Barr et al. showed that HLA A1, B8, and DR3 phenotype occur with a higher frequency in cases with sarcoidosis associated with UC than the patients with either disease alone (
17). The present case had HLA-A*01 allele, which may be related to the occurrence of sarcoidosis in association with UC.
DRB1*13-DQB1*06 haplotype is one of the most prominent positive HLA associations of primary sclerosing cholangitis (PSC). The present case, though not complicated by PSC, had the DRB1*13-DQB1*06 haplotype. The frequency of the DRB1*13-DQB1*06 haplotype is about 3.3-7.7% in different Iranian ethnic populations (
18). This suggests that this haplotype may play a role in different autoimmune disorders, including sarcoidosis.

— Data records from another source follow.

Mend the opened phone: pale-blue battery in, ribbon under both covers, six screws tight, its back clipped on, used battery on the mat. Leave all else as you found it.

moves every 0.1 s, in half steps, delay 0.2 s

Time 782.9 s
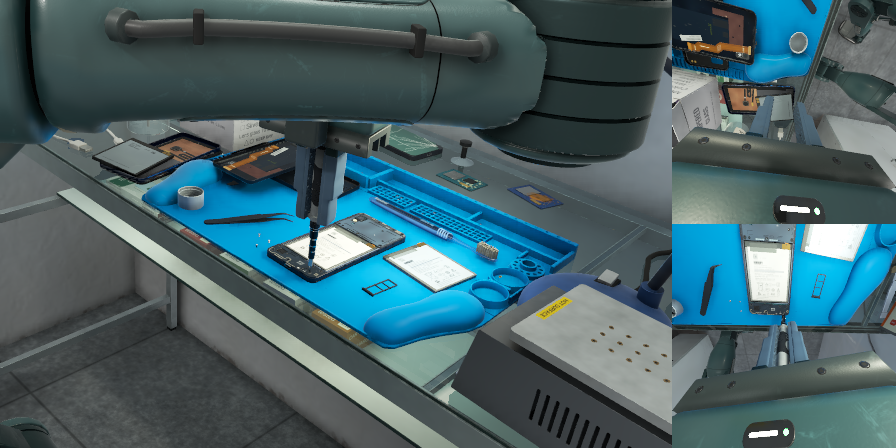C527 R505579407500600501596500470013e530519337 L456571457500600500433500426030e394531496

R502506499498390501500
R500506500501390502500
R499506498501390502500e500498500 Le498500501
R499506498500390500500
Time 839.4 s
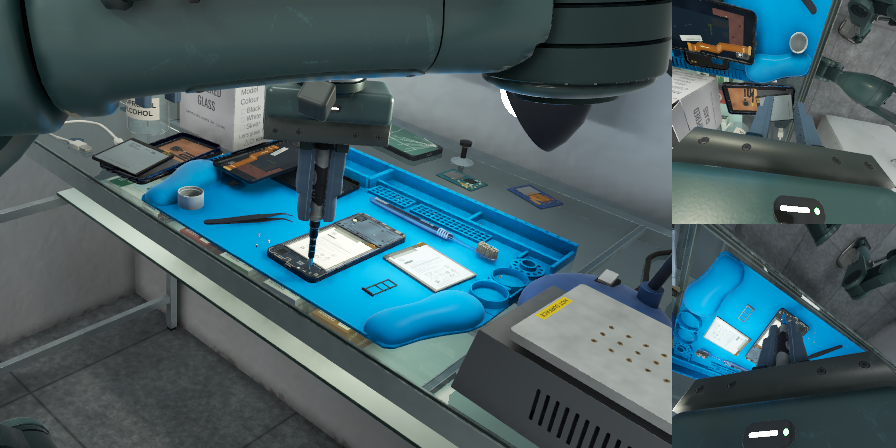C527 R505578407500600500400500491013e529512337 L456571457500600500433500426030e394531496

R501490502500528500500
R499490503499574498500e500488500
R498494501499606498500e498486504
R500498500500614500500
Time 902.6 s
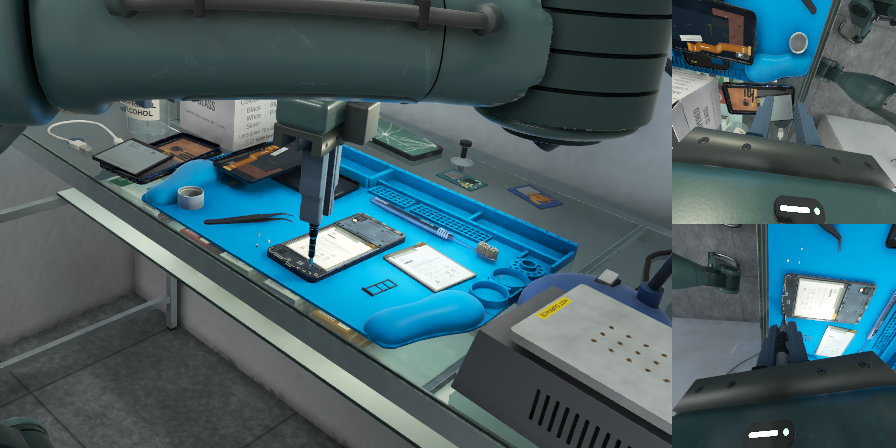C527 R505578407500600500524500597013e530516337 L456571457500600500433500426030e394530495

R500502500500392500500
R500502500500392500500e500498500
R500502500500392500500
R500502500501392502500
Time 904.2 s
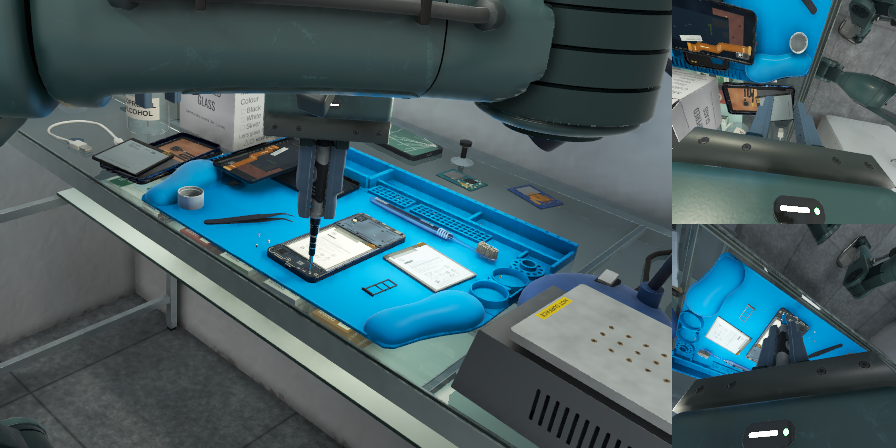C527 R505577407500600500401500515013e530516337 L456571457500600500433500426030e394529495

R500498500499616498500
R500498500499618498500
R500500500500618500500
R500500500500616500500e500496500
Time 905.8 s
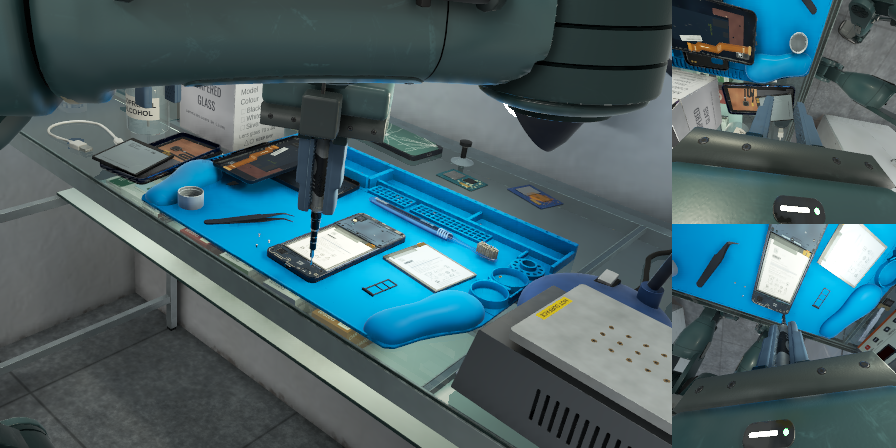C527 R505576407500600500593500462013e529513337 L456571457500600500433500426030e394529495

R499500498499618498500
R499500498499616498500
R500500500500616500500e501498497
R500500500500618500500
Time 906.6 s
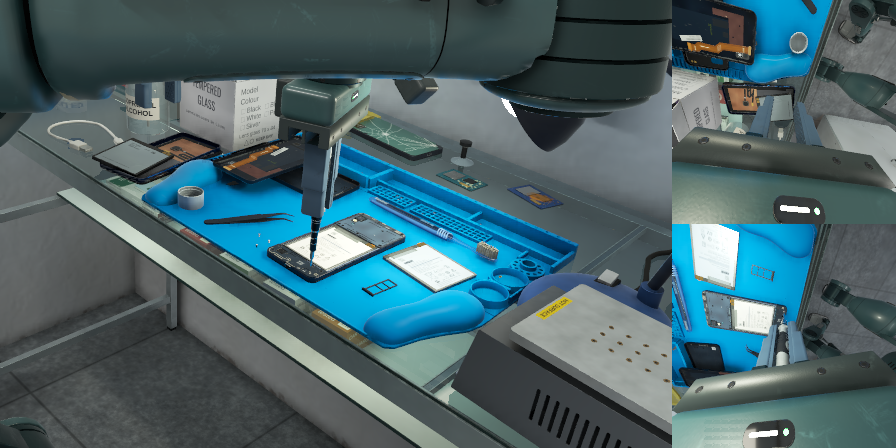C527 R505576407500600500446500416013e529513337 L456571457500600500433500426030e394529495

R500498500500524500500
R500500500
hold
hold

Some cases have been shown to harbor both sarcoidosis-related HLA alleles and UC-related alleles (
3). However, patients suffering from both diseases without any of the known susceptible HLA genotypes have also been reported (
3). These cases, along with our reported case suggest that there might be unknown common susceptible genes outside the MHC class I and II region influencing the onset of both sarcoidosis and UC. Some non-classical HLA genes involved in antigen processing and presentation, namely TAP, LMP, and DM, and alleles of the tumor necrosis factor gene cluster (TNFA, LTA, LTB), seem to contribute (
15). The association of IL23R with sarcoidosis has also been identified, and based on genetic results, possible aetiologic similarities between sarcoidosis and IBD were reported (
19). Further studies are required to better understand the genetic associations between sarcoidosis and UC. It has also been reported that patients with UC treated with infliximab are susceptible to develop sarcoidosis (
20-
24).
3.1. Conclusions
Herein, we reported a case that developed sarcoidosis 20 years after the onset of UC symptoms without a prior history of infliximab therapy. Patients with UC who possess HLA-A*01 phenotype may possibly be more susceptible to developing sarcoidosis.